1 juillet 2013
Qu’on s’en félicite ou qu’on le regrette, les technologies de l’information sont en train de modifier profondément la pratique de la médecine. Le premier phénomène est l’avalanche d’informations disponibles, et leur dissémination sur le Web. La production scientifique médicale progresse à un rythme de plus en plus rapide : pour ne prendre qu’un seul exemple, le nombre de revues académiques médicales a doublé en trente ans. De plus en plus fréquemment, les articles sont disponibles, non seulement pour les médecins, mais aussi pour les patients. Il suffit de passer un peu de temps sur un forum dédié à telle ou telle pathologie pour constater que les articles scientifiques les plus récents y sont discutés, par les patients eux-mêmes. La relation de soins en est profondément bouleversée : aucun médecin n’a aujourd’hui le temps de prendre connaissance de l’intégralité de la production scientifique récente pour l’ensemble des pathologies ; en revanche, chaque patient se focalise sur sa situation, et il est de moins en moins rare qu’un patient signale à son médecin le dernier article académique portant sur un nouveau traitement pouvant le concerner. Une partie de la réponse vient des logiciels d’aide au diagnostic et à la prescription, régulièrement actualisés en fonction de l’évolution des connaissances.

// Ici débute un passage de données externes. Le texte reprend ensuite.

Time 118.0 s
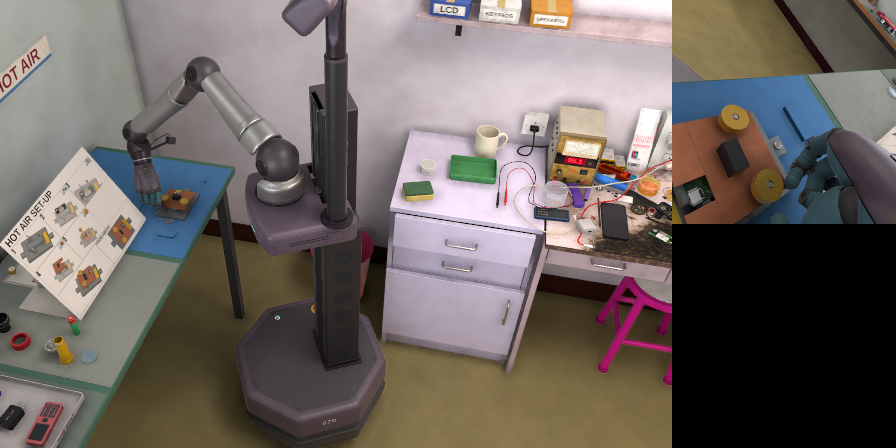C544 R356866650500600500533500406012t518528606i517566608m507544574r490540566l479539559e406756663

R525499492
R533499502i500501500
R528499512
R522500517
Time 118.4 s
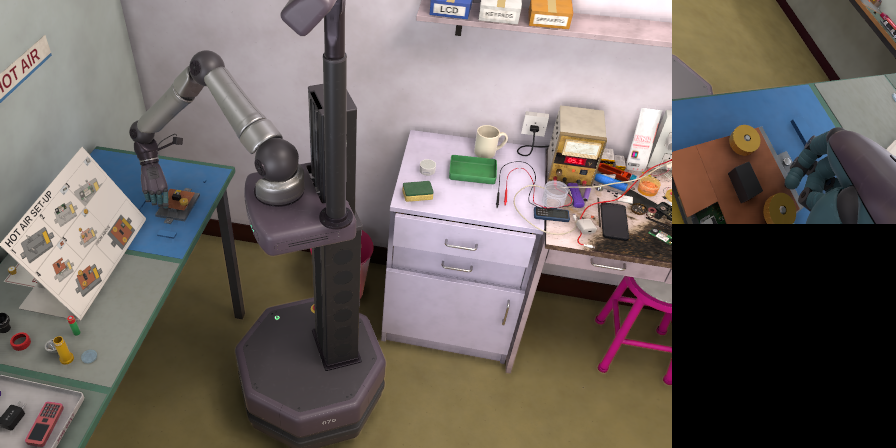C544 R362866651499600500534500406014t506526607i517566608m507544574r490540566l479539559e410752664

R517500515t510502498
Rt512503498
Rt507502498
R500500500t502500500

Deuxième phénomène : la possibilité offerte par les nouvelles technologies d’archiver des informations médicales sur l’histoire de chaque individu, rendues accessibles, non seulement au patient, mais à des professionnels de santé. On le sait peu, mais ce principe est déjà à l’œuvre en France pour ce qui est des consommations de médicaments : 98 % des officines sont connectées au «dossier pharmaceutique» ; lors de la délivrance de médicaments, un pharmacien peut savoir, si le patient l’y autorise, quels traitements celui-ci a reçu récemment. On peut ainsi éviter les redondances et surtout de dangereuses incompatibilités. Mais ce succès cache mal l’échec du Dossier médical personnel (DMP) dont l’ambition était bien plus grande puisqu’il a vocation à contenir l’ensemble des informations pertinentes à la coordination des soins : maladies passées, résultats d’examens biologiques ou radiologiques, traitements prescrits, etc. La mise en place à grande échelle de tels dossiers n’est pas facile, mais certains, comme le Danemark ou plus récemment la Suède y sont parvenus, on peut citer aussi le système de soins des Veterans aux Etats-Unis. En France, le projet, lancé en 2004, a pour l’instant échoué. Il faut dire que fin 2012, près de 20 % de cabinets médicaux n’étaient toujours pas informatisés.
Le troisième phénomène est l’ouverture possible des modes de rémunération des professionnels de santé. Comme le financeur n’observe que très imparfaitement l’état de santé du patient, il ne peut évaluer que de manière imparfaite si les soins prodigués sont justifiés. Lorsque l’information de la tutelle est limitée, les modes de paiement sont tenus de rester simples : la rémunération peut dépendre du temps travaillé (salariat), du nombre de patients inscrits (capitation), ou du nombre de consultations (paiement à l’acte). Aucun de ces mécanismes n’est parfait : les systèmes les plus forfaitaires peuvent induire une qualité des soins insuffisante, voire des formes de sélection des patients ; quant au paiement à l’acte, il décourage la prévention, la coordination des soins, et peut conduire à une multiplication d’actes inutiles. Des systèmes d’information performants permettent de sortir de ces choix polaires, car ils fournissent au financeur une meilleure observation de l’état de santé du patient ou de la population d’une part, et des pratiques de soins d’autre part. L’asymétrie d’information ainsi réduite, la tutelle peut rémunérer les soins prodigués au plus proche de l’intérêt des patients, selon des indicateurs de qualité des soins et de santé publique. De telles rémunérations «à la performance» sont en place au Royaume-Uni depuis 2004, où elles représentent jusqu’à 30 % du revenu : tout cabinet qui tient à jour un registre des patients diabétiques, qui a veillé à ce que chacun de ces patients soit vu au moins tous les six mois pour vérifier l’évolution de la maladie, etc. est rétribué pour chacune de ces activités. En France, la Rémunération sur objectifs de santé publique (Rosp) s’appuie aussi sur de tels mécanismes. Le défaut de cette réforme est de continuer à promouvoir une pratique individuelle, alors que l’efficience comme la qualité des soins nécessitent surtout de mieux coordonner les soins. Mais ce n’est qu’un début : les technologies de l’information commencent déjà, même en France, à remodeler le système de soins.